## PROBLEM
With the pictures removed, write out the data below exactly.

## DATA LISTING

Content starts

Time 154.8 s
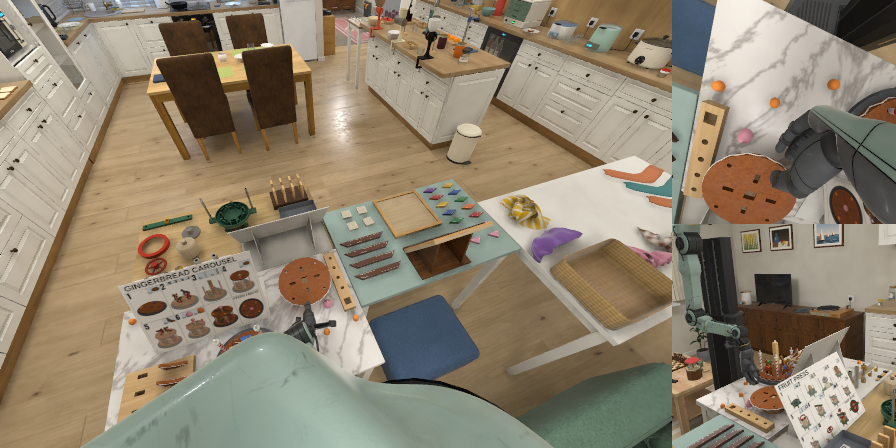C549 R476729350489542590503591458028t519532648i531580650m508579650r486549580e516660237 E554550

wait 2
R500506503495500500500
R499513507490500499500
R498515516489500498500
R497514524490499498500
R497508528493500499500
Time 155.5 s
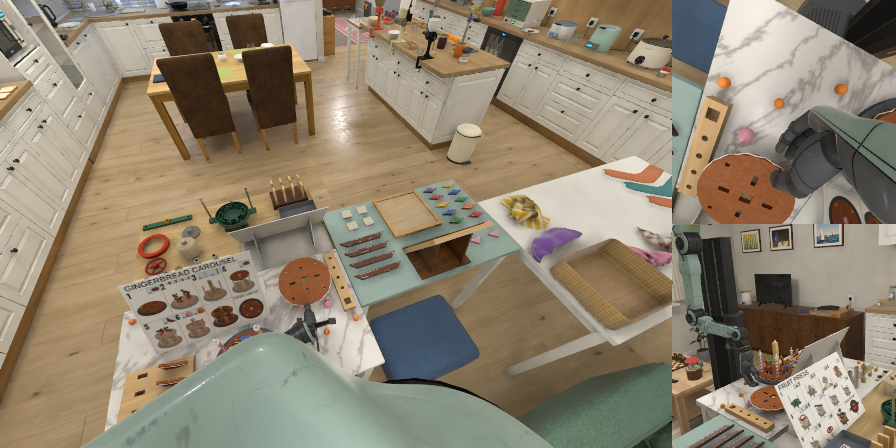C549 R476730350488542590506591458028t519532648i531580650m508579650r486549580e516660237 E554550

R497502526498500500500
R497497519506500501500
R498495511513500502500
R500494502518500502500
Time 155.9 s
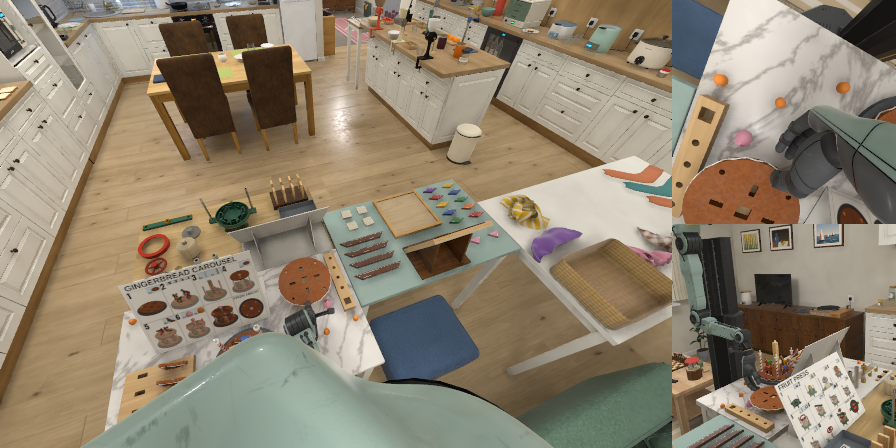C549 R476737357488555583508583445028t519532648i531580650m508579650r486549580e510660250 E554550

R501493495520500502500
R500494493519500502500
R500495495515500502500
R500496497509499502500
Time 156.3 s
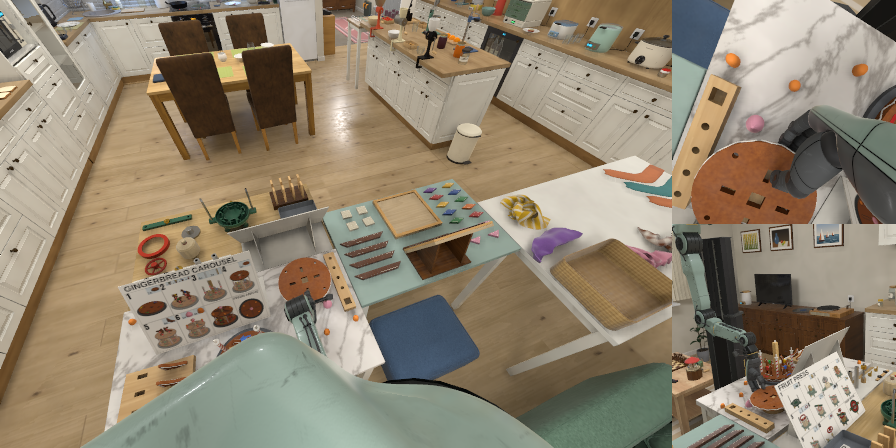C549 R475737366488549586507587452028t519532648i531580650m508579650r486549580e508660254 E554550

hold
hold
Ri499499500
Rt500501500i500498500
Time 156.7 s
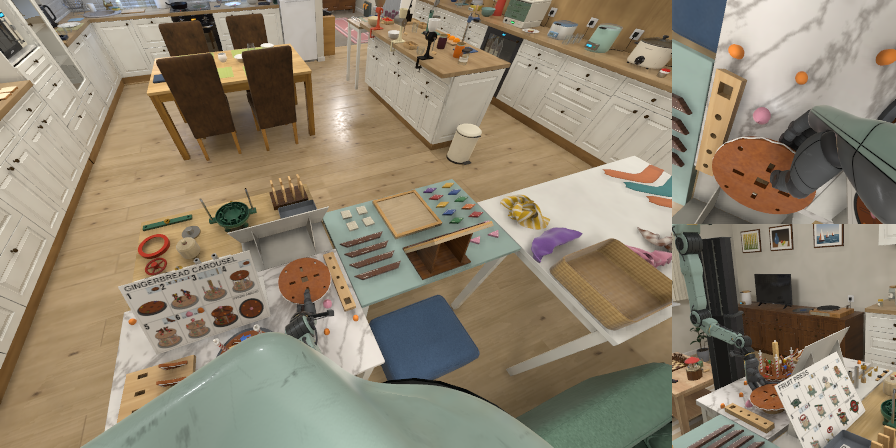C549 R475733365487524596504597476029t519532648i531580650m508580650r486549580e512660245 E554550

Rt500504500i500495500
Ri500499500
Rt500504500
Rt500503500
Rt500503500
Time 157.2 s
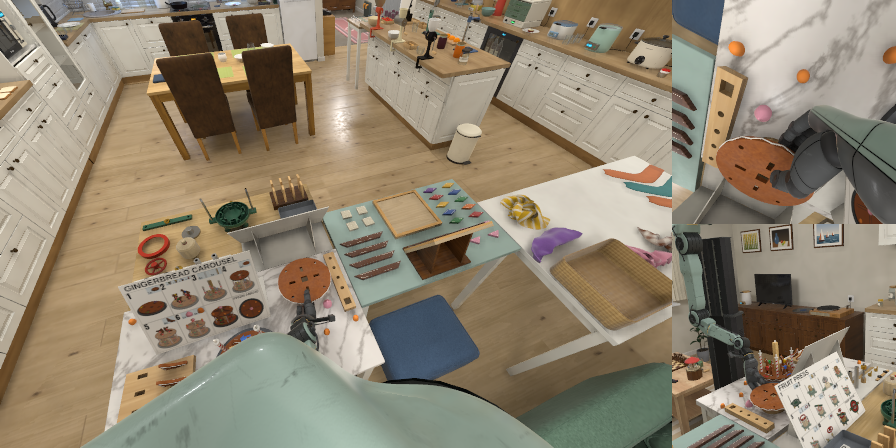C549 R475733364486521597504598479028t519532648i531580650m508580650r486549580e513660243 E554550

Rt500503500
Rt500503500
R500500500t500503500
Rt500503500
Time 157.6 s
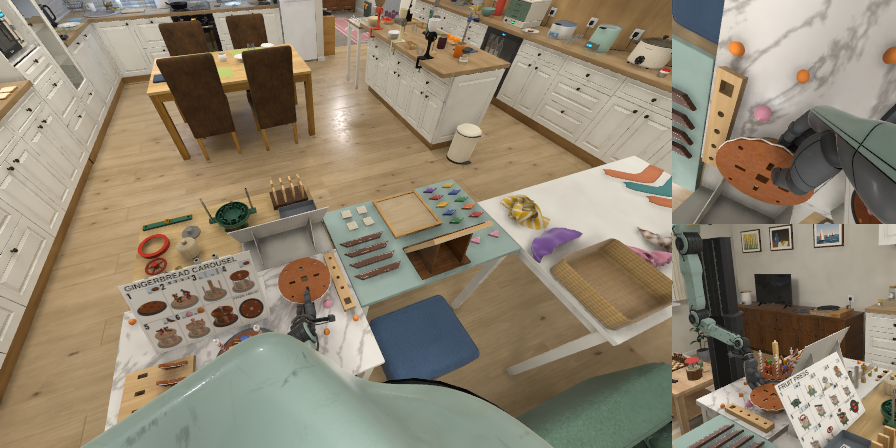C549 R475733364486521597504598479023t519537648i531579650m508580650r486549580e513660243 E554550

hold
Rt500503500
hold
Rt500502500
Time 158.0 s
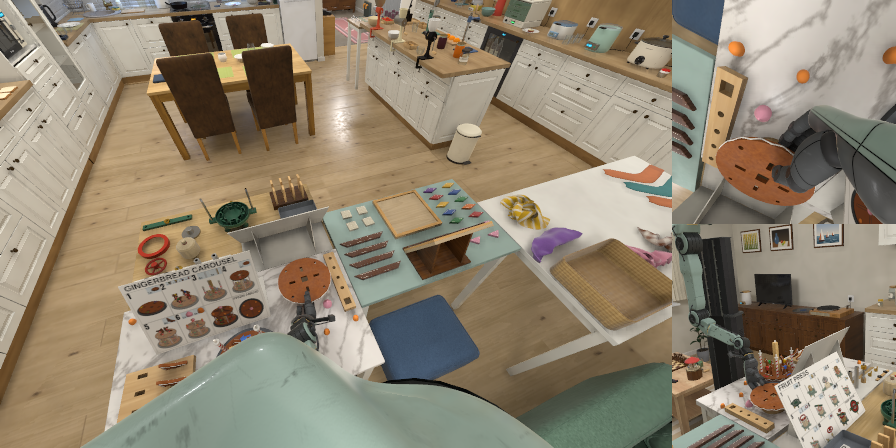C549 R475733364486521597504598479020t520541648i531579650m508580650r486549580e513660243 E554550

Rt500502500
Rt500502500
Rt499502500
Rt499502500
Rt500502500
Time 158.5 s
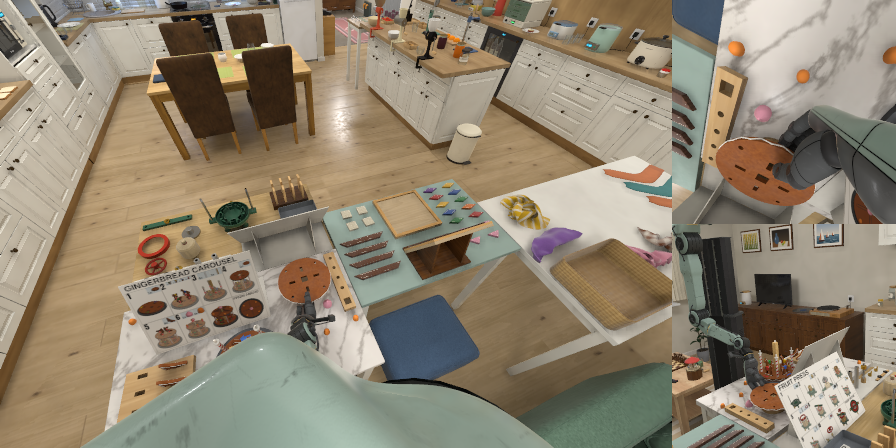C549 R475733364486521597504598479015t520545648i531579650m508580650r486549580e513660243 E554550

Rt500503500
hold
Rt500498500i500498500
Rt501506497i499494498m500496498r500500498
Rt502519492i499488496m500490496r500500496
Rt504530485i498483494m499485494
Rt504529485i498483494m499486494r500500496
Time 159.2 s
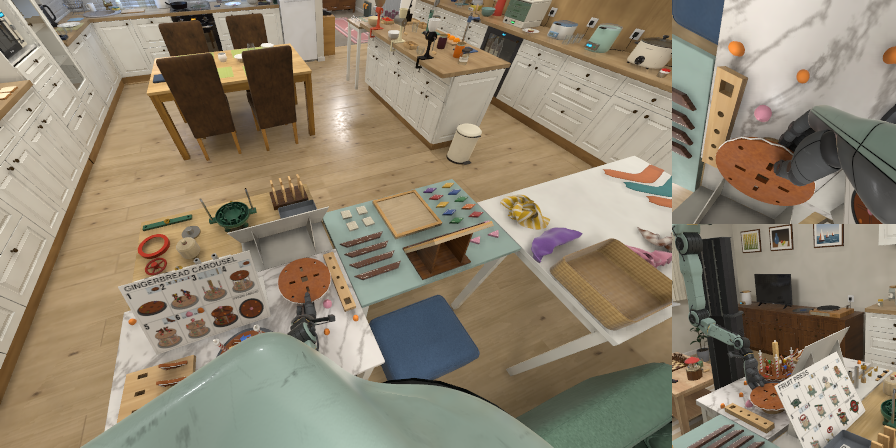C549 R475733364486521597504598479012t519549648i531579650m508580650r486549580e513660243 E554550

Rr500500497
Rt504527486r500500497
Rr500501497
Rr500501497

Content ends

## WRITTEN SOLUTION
Time 154.8 s
C549 R476729350489542590503591458028t519532648i531580650m508579650r486549580e516660237 E554550

wait 2
R500506503495500500500
R499513507490500499500
R498515516489500498500
R497514524490499498500
R497508528493500499500
Time 155.5 s
C549 R476730350488542590506591458028t519532648i531580650m508579650r486549580e516660237 E554550

R497502526498500500500
R497497519506500501500
R498495511513500502500
R500494502518500502500
Time 155.9 s
C549 R476737357488555583508583445028t519532648i531580650m508579650r486549580e510660250 E554550

R501493495520500502500
R500494493519500502500
R500495495515500502500
R500496497509499502500
Time 156.3 s
C549 R475737366488549586507587452028t519532648i531580650m508579650r486549580e508660254 E554550

hold
hold
Ri499499500
Rt500501500i500498500
Time 156.7 s
C549 R475733365487524596504597476029t519532648i531580650m508580650r486549580e512660245 E554550

Rt500504500i500495500
Ri500499500
Rt500504500
Rt500503500
Rt500503500
Time 157.2 s
C549 R475733364486521597504598479028t519532648i531580650m508580650r486549580e513660243 E554550

Rt500503500
Rt500503500
R500500500t500503500
Rt500503500
Time 157.6 s
C549 R475733364486521597504598479023t519537648i531579650m508580650r486549580e513660243 E554550

hold
Rt500503500
hold
Rt500502500
Time 158.0 s
C549 R475733364486521597504598479020t520541648i531579650m508580650r486549580e513660243 E554550

Rt500502500
Rt500502500
Rt499502500
Rt499502500
Rt500502500
Time 158.5 s
C549 R475733364486521597504598479015t520545648i531579650m508580650r486549580e513660243 E554550

Rt500503500
hold
Rt500498500i500498500
Rt501506497i499494498m500496498r500500498
Rt502519492i499488496m500490496r500500496
Rt504530485i498483494m499485494
Rt504529485i498483494m499486494r500500496
Time 159.2 s
C549 R475733364486521597504598479012t519549648i531579650m508580650r486549580e513660243 E554550

Rr500500497
Rt504527486r500500497
Rr500501497
Rr500501497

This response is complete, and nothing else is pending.